When You See Untapped Potential, by Definition You Have an Unpopular Idea (Don't Seek Approval)
Reading Time: 3 minutes
These are from some notes I made while reading Blue Ocean Strategy. So, they have a bit of the feel of notes, but are interesting.
Reading about innovation in Blue Ocean Strategy. It’s a great book (with a lot of business-y jargon), all about finding untapped markets, how to go about it, and how to seize them. It gives you tons and tons of good ideas about how to do this, and how to think about things.
When you see an enormous untapped market potential for something, almost by definition, most people will disagree with you.
Or, they might not disagree with you that the potential exists, but then most likely they will give you some reasons why it can’t be done—some limitation.
In other words, people tend to believe what they see, they tend to believe what makes them comfortable, and they tend to resist the new. But, all innovation is about creating the new, so you’d better get used to the idea that people won’t tend to radically embrace your new ideas. In fact, they may heartily discourage you, or (and maybe this is worse), just ignore you completely.
This doesn’t mean that every potential opportunity one sees necessarily exists. (The book has many interesting ways of helping you find out which potential ideas make sense to pursue.) Perhaps it means that the set of potential untapped markets is a subset of percieved possible markets.
If we envision a circle representing the set of possible things we see as working, as a subset of all ideas of something that might work; and within that, a subset of things that will work. And pretty much encircling the whole thing, the beliefs that none of it is likely to work, by the mass of people.
all ideas of something that might work
..all possible things that we imagine could work
..all the things we imagine could work, that could work
Almost by definition, blue oceans represent things that “average” people don’t want or think will work.

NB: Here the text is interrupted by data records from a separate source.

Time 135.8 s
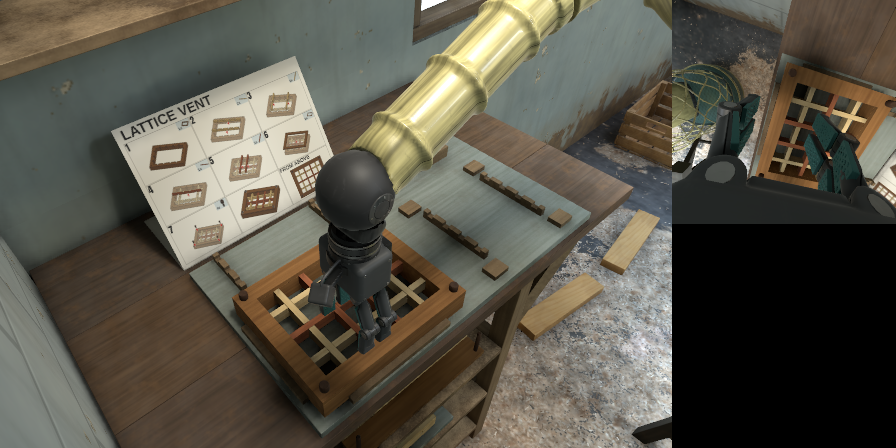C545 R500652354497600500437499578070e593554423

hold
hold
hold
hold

Diffusions of Innovation Model (Wikipedia)
Robert Morris’ Chrossing the Chasm divides markets into early adopters, the middle swell, and late adopters. The psychology of early adopters is very different than the psychology of the middle swell, which is very different from the psychology of late adopters. Although he was talking about technology, this is probably true for things besides technology—social movements, personal practices, habits, etc.

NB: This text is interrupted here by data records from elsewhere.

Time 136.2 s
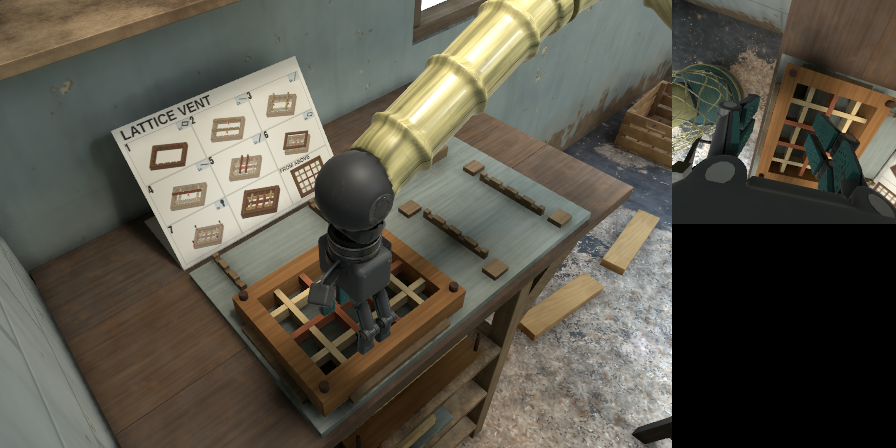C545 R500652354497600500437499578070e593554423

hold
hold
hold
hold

Innovators are the most likely to take on a new idea, so they would adopt it first—before the rest of society thought it made sense.

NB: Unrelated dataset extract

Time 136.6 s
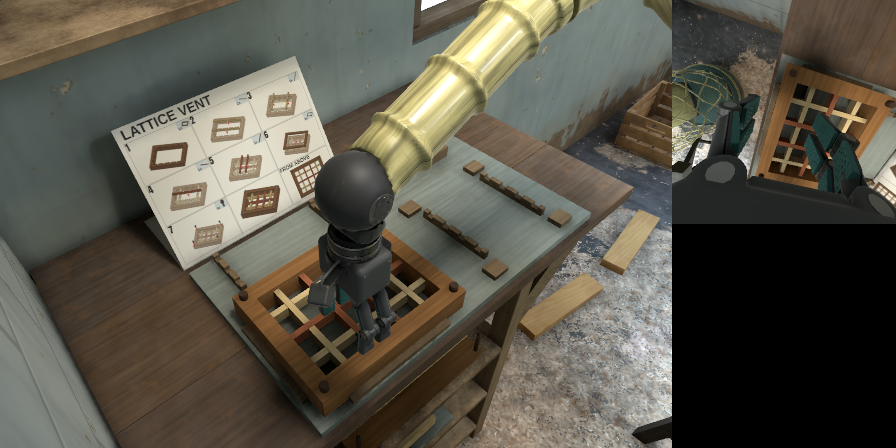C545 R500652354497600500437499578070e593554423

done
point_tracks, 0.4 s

Initial hostility to the automobile was apparently great, with people sabotaging roads. (People will fight vociferously for the status quo, even when that is very undesirable.)
So the bottom line is: If you percieve there’s an unmet potential in the world—the marketplace of money, or ideas, or anything—anticipate the experience that other people will generally tell you how it can’t be done, doesn’t make sense, and generally try to discourage you.
Above all, don’t look for approval from the crowd. The history of innovation is made by people who are not looking for approval, because existing ideas are what we’re likely to gain approval from.
No matter that at some later date, they may have been lauded for their innovation! If they’d set out to gain approval, they would never have become innovators.
If we have a cool idea, our natural inclination is to seek out approval for our idea. We might not get it.
So, then, if you feel you see untapped potential, your job is not to seek approval or validation—which would be effectively asking others to check your idea against their existing view of reality. Innovation = creating new reality.
Instead, you’d want to test it against what actually happens. Find out what people really want. See what happens when you introduce it. See what happens, when you try something radical.
Our minds always want to keep us within fences, and we, essentially, need to keep breaking out of them. (This much of what Avatar is about, by the way.)